Laplacian in 2-D for given image pixel intensities at \(I(x,y)\) is \[ L(x,y) = \frac{\partial^2 I}{\partial x^2} + \frac{\partial^2 I}{\partial y^2} \]

This can be discretized using finite differences to create a convolution filter that looks like the following:

|----+----+----|
|  0 | -1 |  0 |
|----+----+----|
| -1 |  4 | -1 |
|----+----+----|
|  0 | -1 |  0 |
|----+----+----|

Because these kernels are approximating a second derivative measurement on the image, they are very sensitive to noise. To counter this, the image is often Gaussian smoothed before applying the Laplacian filter. This pre-processing step reduces the high frequency noise components prior to the differentiation step.

Since convolution is associative we can convolve Gaussian kernel with Laplacian kernel to create a single kernel so we can just convolve the image once instead of once with each kernel.

Plotting the response of the LoG kernel on a 1D image of 200 pixels:

Figure 6: Left: 1D image with step boundary. Middle: Gaussian of image. Right: LoG of image.

Code that produced this image can be found here.

This clearly shows that in the vicinity of a change in intensity, LoG response will be positive on lighter side and negative on darker side. By itself, LoG filter can be used to highlight edges in an image.

Figure 7: Left: original image. Right: LoG applied and normalized.

3. Sampling in frequency space

We have a 1D signal, \(g(x)\) and it’s fourier transform (FT), \(G(f)\), where \(x\) is the spatial position and \(f\) is the spatial frequency. Note that \(G(f)\) are the fourier coefficients for frequencies in the entire image, we lose spatial information about where those frequencies came from in the original image.

Figure 8: Spectrum of \(G(f)\)

Cleverly we can write a the sampling function like so: \[ s(x) = \sum_{n=-\inf}^{\inf}{\delta (x - n T_s)} \]

where \(\delta\) is the dirac delta function, and \(T_s\) is the sampling period, and n is the running index used with \(\delta\) to define the comb function. So if we get samples at every 10 units (\(T_s = 10\)), then δ is 1 for every 10 units of \(x\). To sample our function, we can do: \[ g_s(x) = g(x) s(x) \]

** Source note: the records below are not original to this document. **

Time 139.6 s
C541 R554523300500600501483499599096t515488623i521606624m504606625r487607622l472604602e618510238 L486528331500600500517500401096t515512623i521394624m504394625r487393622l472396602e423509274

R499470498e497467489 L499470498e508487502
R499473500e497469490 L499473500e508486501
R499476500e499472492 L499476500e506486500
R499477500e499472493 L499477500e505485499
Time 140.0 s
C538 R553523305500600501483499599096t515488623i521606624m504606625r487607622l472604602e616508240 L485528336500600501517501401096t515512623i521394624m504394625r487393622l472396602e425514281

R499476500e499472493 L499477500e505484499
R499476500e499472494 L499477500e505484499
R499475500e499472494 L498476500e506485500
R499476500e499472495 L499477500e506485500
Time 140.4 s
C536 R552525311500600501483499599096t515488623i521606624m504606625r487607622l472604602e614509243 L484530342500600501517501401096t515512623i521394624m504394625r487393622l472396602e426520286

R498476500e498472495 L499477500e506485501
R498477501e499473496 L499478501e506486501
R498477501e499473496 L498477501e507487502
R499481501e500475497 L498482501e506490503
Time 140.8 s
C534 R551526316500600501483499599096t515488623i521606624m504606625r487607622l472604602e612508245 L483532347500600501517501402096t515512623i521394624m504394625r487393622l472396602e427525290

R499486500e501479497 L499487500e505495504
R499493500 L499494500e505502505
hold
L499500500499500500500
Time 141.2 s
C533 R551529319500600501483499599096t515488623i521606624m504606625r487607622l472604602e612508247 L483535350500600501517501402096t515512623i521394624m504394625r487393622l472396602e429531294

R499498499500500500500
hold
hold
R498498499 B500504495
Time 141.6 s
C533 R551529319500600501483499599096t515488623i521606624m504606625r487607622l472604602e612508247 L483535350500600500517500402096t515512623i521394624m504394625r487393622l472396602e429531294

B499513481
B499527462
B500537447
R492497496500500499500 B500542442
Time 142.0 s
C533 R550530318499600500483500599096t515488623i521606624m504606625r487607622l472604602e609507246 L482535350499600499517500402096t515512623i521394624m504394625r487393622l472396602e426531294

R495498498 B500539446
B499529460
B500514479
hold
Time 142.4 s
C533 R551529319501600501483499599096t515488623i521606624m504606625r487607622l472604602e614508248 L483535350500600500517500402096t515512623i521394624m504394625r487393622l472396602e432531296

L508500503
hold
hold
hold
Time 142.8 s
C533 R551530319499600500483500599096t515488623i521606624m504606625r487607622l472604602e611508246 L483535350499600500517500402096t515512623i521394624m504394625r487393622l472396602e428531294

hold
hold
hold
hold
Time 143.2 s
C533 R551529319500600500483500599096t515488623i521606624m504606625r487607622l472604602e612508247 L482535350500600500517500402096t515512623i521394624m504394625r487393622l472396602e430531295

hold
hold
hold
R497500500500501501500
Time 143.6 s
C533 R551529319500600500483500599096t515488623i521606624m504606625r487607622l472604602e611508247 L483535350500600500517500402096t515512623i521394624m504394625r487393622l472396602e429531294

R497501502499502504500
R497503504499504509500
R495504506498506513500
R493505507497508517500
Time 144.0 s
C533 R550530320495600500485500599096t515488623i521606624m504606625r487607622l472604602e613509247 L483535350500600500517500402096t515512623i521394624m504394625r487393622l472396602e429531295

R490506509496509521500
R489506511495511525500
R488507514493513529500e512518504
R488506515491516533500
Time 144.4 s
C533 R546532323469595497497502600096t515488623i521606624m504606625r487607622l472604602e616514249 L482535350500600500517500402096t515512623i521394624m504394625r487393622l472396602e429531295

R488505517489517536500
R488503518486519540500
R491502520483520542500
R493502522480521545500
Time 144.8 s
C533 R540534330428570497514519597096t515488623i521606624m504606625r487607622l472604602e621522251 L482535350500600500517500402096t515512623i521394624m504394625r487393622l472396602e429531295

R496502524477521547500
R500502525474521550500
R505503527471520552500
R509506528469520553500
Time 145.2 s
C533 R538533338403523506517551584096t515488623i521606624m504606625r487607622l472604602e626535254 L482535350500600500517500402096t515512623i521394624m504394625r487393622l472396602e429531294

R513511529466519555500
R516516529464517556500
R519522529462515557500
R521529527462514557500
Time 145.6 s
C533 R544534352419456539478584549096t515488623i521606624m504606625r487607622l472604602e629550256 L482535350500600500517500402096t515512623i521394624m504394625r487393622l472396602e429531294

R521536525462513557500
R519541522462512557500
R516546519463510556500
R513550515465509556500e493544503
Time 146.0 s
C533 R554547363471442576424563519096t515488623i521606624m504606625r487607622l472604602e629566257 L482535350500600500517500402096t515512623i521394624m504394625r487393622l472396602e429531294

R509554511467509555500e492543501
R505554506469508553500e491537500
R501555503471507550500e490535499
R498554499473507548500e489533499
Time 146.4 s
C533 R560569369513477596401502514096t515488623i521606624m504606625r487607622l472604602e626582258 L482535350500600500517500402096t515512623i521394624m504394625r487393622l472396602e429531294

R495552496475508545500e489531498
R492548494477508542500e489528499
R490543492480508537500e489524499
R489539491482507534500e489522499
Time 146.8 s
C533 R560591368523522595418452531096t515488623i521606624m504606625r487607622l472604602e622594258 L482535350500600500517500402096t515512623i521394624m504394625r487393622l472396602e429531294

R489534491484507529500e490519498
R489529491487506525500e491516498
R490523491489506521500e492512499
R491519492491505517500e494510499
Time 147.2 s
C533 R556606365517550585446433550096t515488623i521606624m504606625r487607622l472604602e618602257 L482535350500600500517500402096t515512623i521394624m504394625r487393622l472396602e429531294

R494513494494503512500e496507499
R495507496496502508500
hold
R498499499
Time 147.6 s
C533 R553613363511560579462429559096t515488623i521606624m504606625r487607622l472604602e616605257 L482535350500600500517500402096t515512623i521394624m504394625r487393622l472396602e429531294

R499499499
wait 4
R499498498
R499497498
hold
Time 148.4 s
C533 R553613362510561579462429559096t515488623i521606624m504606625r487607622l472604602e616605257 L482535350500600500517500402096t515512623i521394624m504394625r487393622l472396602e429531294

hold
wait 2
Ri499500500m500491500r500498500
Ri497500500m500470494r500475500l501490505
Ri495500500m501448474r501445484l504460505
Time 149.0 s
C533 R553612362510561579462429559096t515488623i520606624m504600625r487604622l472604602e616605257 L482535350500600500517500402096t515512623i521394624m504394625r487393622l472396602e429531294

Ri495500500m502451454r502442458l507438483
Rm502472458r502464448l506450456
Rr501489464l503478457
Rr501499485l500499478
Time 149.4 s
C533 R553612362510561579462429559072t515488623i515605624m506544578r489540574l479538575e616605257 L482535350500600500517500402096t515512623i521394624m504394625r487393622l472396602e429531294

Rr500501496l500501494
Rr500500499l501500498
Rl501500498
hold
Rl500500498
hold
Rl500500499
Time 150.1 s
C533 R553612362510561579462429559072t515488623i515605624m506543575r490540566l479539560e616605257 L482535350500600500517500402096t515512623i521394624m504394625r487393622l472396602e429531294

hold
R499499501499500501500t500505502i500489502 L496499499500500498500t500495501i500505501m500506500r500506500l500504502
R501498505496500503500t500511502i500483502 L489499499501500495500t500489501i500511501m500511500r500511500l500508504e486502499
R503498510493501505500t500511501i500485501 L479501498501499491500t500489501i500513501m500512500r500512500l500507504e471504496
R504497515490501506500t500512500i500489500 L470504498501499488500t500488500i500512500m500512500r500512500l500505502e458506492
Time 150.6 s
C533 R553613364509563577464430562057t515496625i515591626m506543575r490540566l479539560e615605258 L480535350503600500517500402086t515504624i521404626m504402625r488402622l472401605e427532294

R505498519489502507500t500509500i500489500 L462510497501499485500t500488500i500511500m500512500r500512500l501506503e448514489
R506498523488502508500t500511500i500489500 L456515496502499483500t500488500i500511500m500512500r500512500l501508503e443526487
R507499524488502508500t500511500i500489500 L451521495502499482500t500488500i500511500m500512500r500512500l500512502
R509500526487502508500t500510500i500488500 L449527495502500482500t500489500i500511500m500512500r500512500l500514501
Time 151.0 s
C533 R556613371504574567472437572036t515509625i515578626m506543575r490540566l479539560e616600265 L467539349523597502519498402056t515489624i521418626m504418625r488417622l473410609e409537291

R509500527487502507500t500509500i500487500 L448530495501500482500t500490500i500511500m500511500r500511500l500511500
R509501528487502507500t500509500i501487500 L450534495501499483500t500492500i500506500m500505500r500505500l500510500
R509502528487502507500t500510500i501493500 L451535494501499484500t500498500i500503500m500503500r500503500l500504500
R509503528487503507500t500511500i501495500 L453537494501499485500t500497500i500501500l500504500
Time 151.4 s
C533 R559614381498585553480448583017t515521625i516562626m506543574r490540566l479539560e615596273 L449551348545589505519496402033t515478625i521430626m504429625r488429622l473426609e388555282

We can then take the FT of \(g_s(x)\):

\begin{align*} G_s(f) & = G(f) * S(f) \\ & = G(f) * \left[ \sum_{n=-\inf}^{n=\inf} f_s \delta (f - f_s) \right] \\ & = f_s \sum_{n=-\inf}^{n=\inf} G(f - f_s) \end{align*}

where \(f_s\) is the sampling frequency and \(*\) is convolution in frequency space. The spectrum of a signal sampled with frequency \(f_s\) (\(T_s = \frac{1}{f_s}\)) yields the original spectrum replicated in the frequency domain with period \(f_s\). This property has important consequences. It yields a spectrum \(G_s(f)\) that is periodic in frequency with period \(f_s\).

Figure 9: Spectrum of \(G_s(f)\)

A small sampling period is equivalent to a high sampling frequency, yielding spectra replicated far apart from each other. In the limit, as \(T_s \rightarrow 0, f_s \rightarrow \inf\), only a single spectrum appears, consistent with the continuous case resembling the original signal.

3.1. Reconstruction

To reconstruct the sampled signal, we can break up our \(G_s(f)\) as \[ G_s(f) = G(f) + G_{high}(f) \] where \(G(f)\) is the original signal we want to reconstruct and the \(G_{high}(f)\) is the replicated versions of \(G(f)\).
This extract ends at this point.